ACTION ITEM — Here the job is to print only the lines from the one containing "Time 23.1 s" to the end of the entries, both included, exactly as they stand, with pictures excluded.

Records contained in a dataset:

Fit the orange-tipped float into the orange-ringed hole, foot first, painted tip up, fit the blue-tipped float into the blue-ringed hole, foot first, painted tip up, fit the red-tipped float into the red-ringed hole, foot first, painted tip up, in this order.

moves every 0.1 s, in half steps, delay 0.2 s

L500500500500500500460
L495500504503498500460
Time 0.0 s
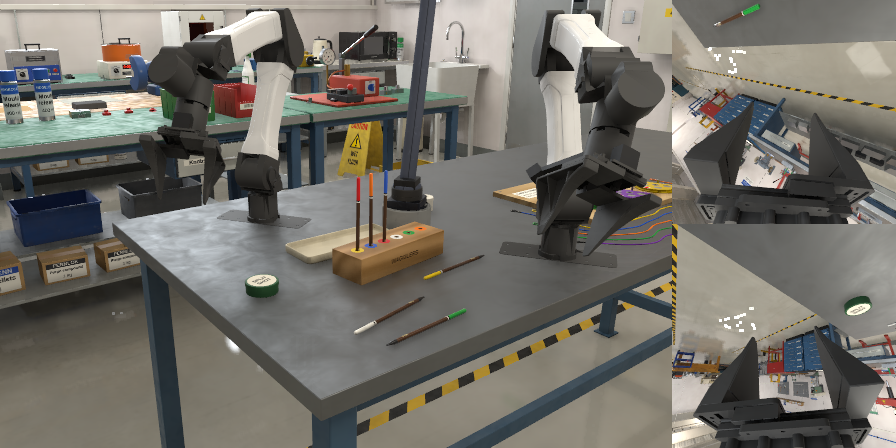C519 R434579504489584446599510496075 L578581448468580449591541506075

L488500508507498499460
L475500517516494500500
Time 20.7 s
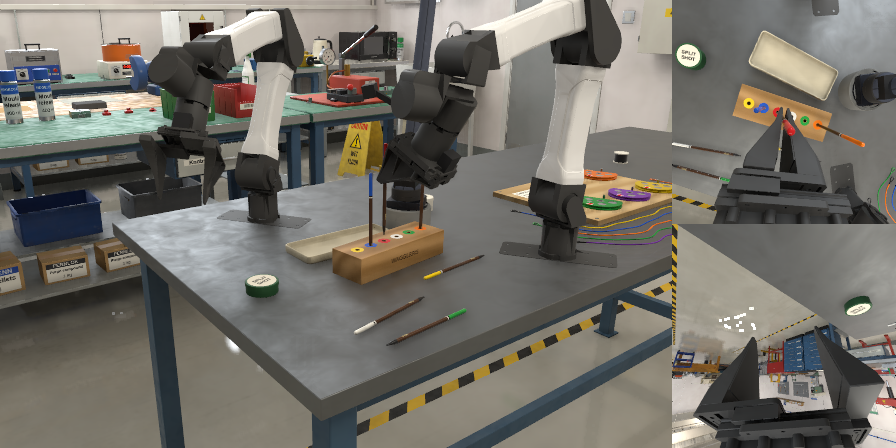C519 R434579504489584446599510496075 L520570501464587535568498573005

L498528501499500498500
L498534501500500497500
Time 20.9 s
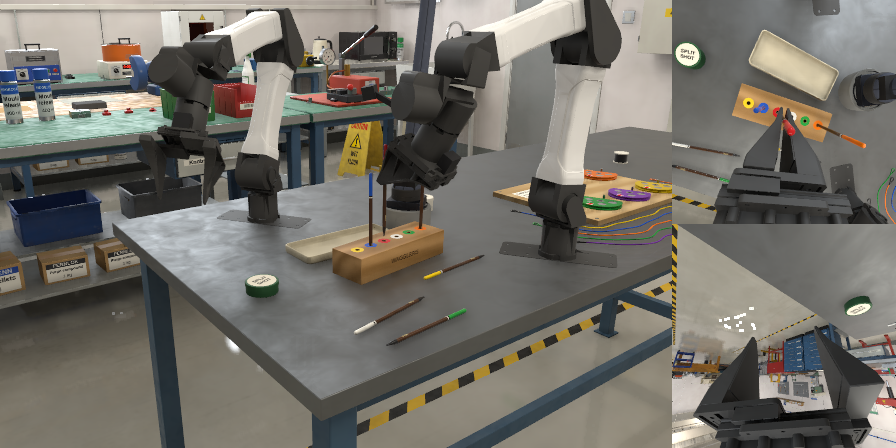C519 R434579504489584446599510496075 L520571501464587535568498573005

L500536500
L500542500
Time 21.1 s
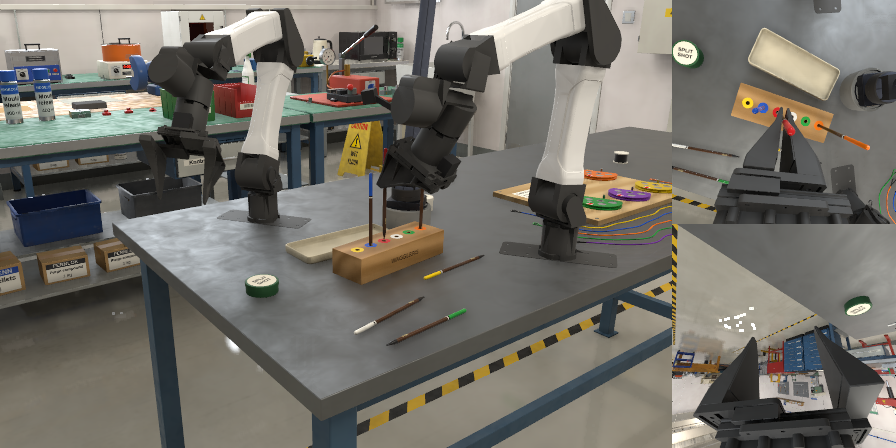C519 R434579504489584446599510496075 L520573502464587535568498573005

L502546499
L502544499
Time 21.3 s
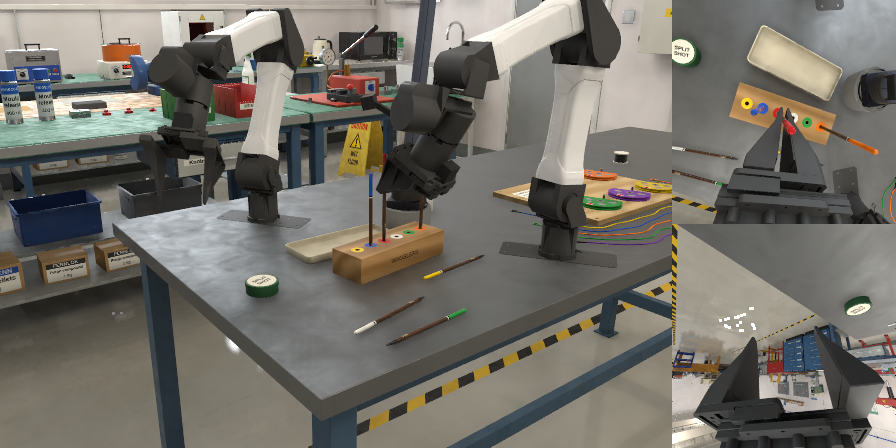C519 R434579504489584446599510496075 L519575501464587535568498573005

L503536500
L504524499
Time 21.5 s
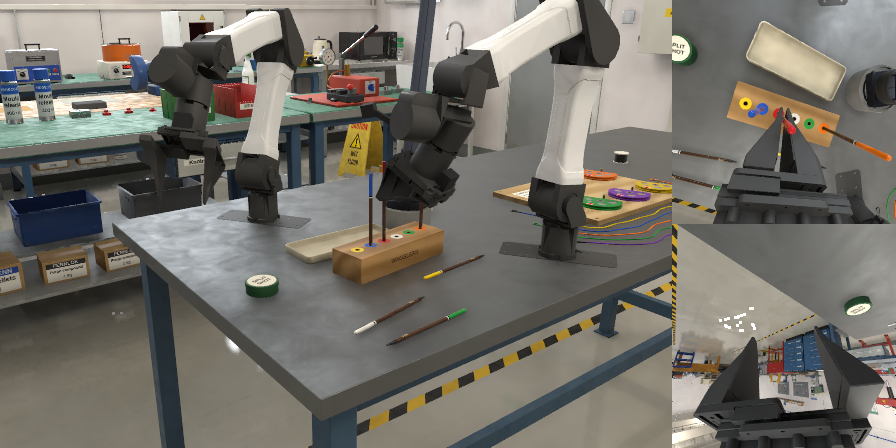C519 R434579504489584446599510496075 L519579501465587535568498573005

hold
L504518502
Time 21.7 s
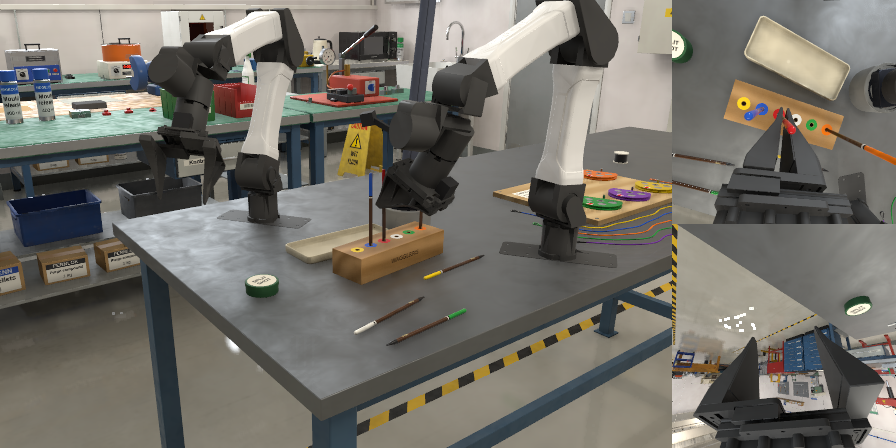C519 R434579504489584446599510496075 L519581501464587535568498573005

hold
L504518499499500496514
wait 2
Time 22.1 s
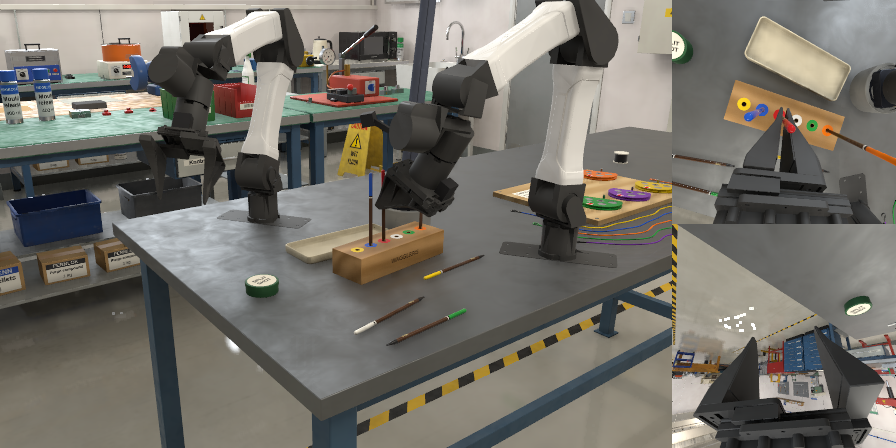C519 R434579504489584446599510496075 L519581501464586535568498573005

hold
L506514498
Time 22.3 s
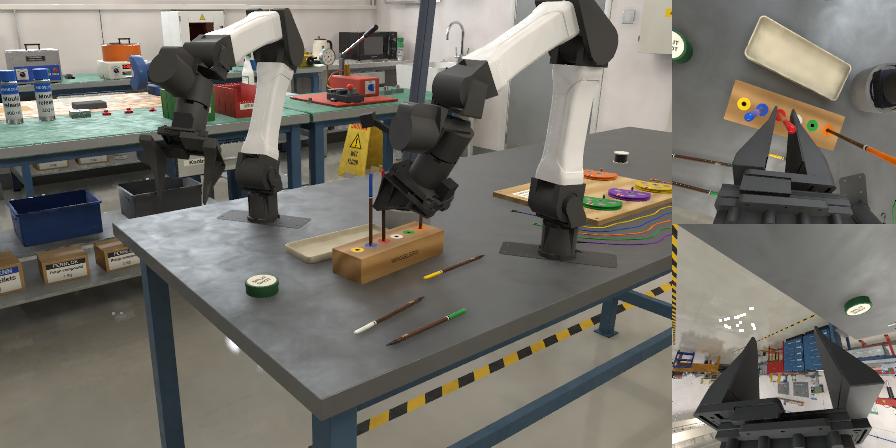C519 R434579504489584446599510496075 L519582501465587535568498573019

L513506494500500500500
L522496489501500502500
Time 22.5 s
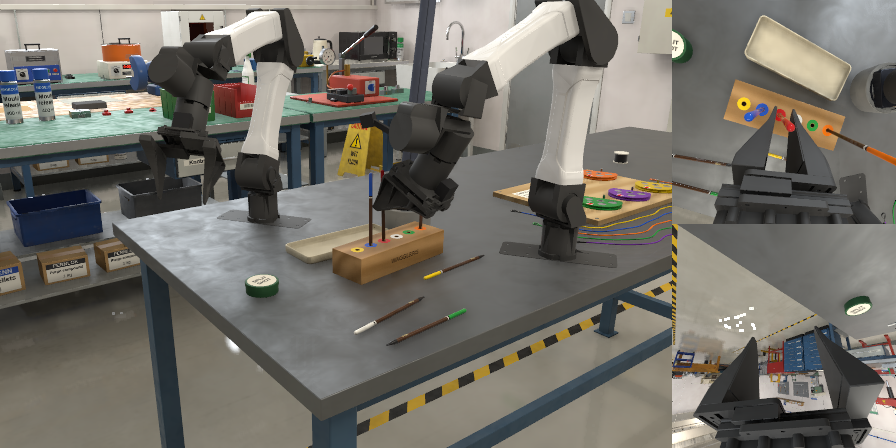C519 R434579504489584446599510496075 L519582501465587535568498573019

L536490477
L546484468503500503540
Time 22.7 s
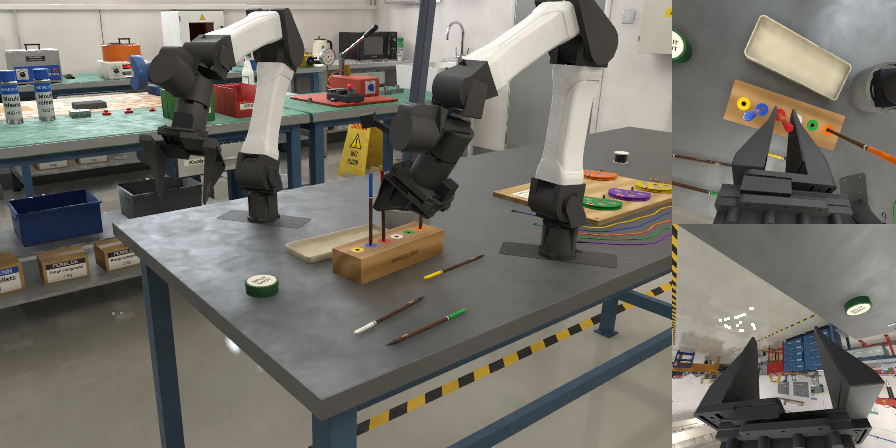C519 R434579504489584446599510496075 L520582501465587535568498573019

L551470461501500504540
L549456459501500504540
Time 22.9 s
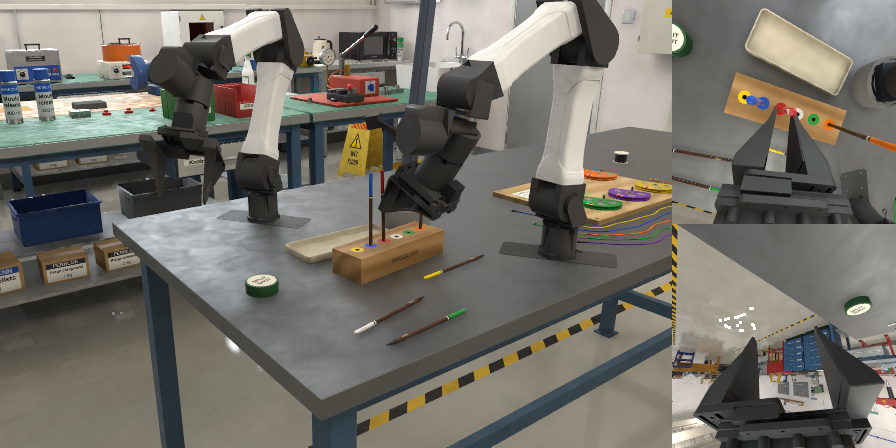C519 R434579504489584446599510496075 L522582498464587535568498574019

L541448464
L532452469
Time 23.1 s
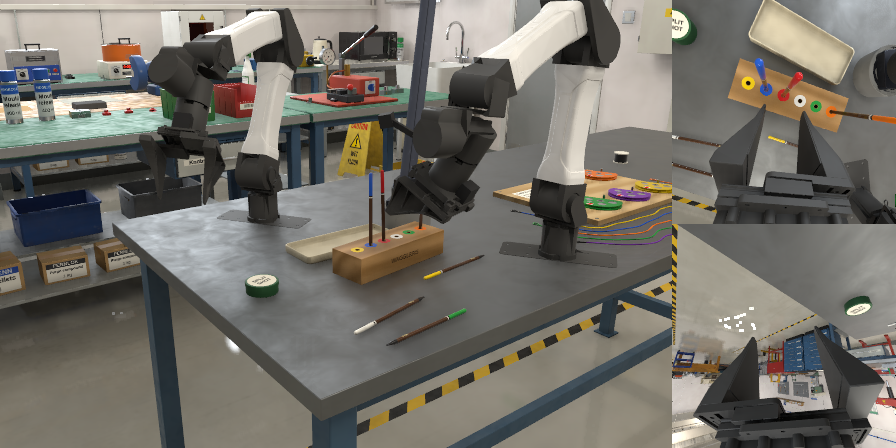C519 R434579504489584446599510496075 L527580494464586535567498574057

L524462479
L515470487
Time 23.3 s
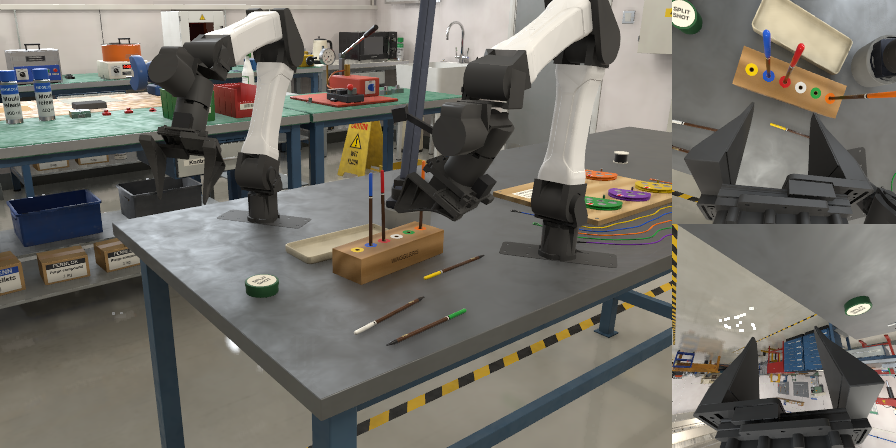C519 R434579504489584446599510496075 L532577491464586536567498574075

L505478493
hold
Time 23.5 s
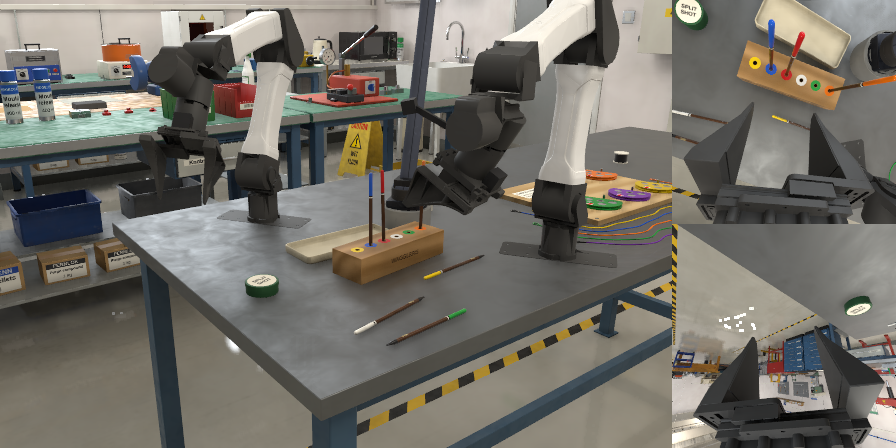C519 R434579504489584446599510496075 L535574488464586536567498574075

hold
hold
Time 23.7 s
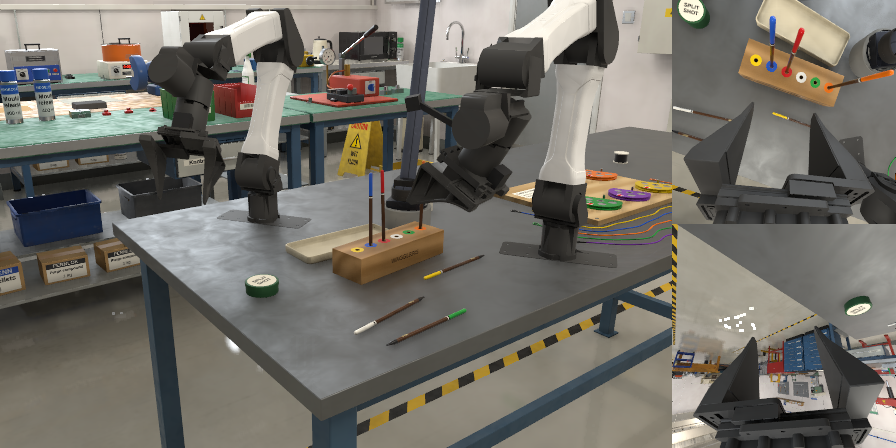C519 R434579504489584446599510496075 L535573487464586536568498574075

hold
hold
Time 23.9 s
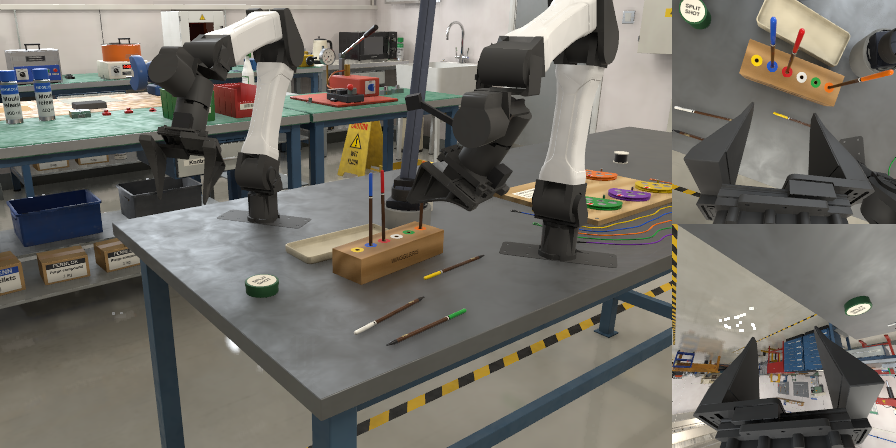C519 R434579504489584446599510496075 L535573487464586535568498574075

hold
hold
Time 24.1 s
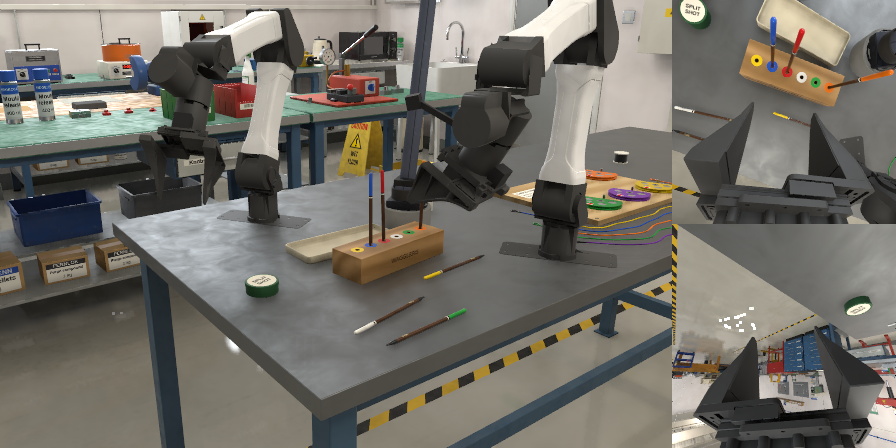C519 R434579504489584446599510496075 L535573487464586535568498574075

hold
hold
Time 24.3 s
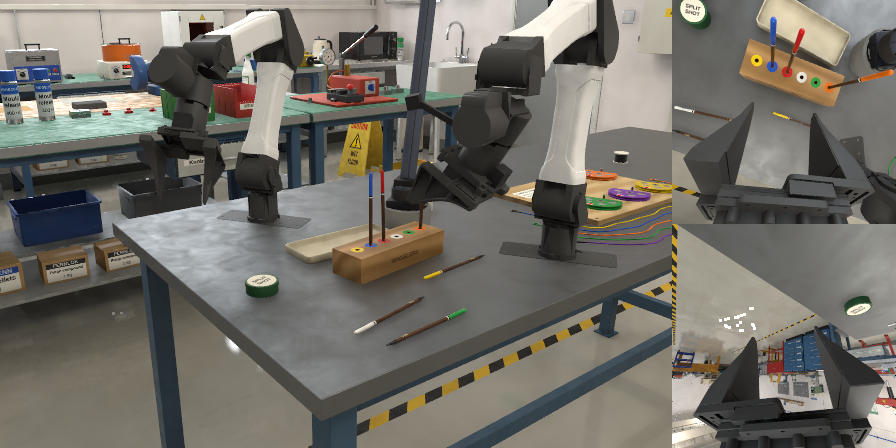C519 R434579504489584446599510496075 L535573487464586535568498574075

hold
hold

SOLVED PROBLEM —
Time 23.1 s
C519 R434579504489584446599510496075 L527580494464586535567498574057

L524462479
L515470487
Time 23.3 s
C519 R434579504489584446599510496075 L532577491464586536567498574075

L505478493
hold
Time 23.5 s
C519 R434579504489584446599510496075 L535574488464586536567498574075

hold
hold
Time 23.7 s
C519 R434579504489584446599510496075 L535573487464586536568498574075

hold
hold
Time 23.9 s
C519 R434579504489584446599510496075 L535573487464586535568498574075

hold
hold
Time 24.1 s
C519 R434579504489584446599510496075 L535573487464586535568498574075

hold
hold
Time 24.3 s
C519 R434579504489584446599510496075 L535573487464586535568498574075

hold
hold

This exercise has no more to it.